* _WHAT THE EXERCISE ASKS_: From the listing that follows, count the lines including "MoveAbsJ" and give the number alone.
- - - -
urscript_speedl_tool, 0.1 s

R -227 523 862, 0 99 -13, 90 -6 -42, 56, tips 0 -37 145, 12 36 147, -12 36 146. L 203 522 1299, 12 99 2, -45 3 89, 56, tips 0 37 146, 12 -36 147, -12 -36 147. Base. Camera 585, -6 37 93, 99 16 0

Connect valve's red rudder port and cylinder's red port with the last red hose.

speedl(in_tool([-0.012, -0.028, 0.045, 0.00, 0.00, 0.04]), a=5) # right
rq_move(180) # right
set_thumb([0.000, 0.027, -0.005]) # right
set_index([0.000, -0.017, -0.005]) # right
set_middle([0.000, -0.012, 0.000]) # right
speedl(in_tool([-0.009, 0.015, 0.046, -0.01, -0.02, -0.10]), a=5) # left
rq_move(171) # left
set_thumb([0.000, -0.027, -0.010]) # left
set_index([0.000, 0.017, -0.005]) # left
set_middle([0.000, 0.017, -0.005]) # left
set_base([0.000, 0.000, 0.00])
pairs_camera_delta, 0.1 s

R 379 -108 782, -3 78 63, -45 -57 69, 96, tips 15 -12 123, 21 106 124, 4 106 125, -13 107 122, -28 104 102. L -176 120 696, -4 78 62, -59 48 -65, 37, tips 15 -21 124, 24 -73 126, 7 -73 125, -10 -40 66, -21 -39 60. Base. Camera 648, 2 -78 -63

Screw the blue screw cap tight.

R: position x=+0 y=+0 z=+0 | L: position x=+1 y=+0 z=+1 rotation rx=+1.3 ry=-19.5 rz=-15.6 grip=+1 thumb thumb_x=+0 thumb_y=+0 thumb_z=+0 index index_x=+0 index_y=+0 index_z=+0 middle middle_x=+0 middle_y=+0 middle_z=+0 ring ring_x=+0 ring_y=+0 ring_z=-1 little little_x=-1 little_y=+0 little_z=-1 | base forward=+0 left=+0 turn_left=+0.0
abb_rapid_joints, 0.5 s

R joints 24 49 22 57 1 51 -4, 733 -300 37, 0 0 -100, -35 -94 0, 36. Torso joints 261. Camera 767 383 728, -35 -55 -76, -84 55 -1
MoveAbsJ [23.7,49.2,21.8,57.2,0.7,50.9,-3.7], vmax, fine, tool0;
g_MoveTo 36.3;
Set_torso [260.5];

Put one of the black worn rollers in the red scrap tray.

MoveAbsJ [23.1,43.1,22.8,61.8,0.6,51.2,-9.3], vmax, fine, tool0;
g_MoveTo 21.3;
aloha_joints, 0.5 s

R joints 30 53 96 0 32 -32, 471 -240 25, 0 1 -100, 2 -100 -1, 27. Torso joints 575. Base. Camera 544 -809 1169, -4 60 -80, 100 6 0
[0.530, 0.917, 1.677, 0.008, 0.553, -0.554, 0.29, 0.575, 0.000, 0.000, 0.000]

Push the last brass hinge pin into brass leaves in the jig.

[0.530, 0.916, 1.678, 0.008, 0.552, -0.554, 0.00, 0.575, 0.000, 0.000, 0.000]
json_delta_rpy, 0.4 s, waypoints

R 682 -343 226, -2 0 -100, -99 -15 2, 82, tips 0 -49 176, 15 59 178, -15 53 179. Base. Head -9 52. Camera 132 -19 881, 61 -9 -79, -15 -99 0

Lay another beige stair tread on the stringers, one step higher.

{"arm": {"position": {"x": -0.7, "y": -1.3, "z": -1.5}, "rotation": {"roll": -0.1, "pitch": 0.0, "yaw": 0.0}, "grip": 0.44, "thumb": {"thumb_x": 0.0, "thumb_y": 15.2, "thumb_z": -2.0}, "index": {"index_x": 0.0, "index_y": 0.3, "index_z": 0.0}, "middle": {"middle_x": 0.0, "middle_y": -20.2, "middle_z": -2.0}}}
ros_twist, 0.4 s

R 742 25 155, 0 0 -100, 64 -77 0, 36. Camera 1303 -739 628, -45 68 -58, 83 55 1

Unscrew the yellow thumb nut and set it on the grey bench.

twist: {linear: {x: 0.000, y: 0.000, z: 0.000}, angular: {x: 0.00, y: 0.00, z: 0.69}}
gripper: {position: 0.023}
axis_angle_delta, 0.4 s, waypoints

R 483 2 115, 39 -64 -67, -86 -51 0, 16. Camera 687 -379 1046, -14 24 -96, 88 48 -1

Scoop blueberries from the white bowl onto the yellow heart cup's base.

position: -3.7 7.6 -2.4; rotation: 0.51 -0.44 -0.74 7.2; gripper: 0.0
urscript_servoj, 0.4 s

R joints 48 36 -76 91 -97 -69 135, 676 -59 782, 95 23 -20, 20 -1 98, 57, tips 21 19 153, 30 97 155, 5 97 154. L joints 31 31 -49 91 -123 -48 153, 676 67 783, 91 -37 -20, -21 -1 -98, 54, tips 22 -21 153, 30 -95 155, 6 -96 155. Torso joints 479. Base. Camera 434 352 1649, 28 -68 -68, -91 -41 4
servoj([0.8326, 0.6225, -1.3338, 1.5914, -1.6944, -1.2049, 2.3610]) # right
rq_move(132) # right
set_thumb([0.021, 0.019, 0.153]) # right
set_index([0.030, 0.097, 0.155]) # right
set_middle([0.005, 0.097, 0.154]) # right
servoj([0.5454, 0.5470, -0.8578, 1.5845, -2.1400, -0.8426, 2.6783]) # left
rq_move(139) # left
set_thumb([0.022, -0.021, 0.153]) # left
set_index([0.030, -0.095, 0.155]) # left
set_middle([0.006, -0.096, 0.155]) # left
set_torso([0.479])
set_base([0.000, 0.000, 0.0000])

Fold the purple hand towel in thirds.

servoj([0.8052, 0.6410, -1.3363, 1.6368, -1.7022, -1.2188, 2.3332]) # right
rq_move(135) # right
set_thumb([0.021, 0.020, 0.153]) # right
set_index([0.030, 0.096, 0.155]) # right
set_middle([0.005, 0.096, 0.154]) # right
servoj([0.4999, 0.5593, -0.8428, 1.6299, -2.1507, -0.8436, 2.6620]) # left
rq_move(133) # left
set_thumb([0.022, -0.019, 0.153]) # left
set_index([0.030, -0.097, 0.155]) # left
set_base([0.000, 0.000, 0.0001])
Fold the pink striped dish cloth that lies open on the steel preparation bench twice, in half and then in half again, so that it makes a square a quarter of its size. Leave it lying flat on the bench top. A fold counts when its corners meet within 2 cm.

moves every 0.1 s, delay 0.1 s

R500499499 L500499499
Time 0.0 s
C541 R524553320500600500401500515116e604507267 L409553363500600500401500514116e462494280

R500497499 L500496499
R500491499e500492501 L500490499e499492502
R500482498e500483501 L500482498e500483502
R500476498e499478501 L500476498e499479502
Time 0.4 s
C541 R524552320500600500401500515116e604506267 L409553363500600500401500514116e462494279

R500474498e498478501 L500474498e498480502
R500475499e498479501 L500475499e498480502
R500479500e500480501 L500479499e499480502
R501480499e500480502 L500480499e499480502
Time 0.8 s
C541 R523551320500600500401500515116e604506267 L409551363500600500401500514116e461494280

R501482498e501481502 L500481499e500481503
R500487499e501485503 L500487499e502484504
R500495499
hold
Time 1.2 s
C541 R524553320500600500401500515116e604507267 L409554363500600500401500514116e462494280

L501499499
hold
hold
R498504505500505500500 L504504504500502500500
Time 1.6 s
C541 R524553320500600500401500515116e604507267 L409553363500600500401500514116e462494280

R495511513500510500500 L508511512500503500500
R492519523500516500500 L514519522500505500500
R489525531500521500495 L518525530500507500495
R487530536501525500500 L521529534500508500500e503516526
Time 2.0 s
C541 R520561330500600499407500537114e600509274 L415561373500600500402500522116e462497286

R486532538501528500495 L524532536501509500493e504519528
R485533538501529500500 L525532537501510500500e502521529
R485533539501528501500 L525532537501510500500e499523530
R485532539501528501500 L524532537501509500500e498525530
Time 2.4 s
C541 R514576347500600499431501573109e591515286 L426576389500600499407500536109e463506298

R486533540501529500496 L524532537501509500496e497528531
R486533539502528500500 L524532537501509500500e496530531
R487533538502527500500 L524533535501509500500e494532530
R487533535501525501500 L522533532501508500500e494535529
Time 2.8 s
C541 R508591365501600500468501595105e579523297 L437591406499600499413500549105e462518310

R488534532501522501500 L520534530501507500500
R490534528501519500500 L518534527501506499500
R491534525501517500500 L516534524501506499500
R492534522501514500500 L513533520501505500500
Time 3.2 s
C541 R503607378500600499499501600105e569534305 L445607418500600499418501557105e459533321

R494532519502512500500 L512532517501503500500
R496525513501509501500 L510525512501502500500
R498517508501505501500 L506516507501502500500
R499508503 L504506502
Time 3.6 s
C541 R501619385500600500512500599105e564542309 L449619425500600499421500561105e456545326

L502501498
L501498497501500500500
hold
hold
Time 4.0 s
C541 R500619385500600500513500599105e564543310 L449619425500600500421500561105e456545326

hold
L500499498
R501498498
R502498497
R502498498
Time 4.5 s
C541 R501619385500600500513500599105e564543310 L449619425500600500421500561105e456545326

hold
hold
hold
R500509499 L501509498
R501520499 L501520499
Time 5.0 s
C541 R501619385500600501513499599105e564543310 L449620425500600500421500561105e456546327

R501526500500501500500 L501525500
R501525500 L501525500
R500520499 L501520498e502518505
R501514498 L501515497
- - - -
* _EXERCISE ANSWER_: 2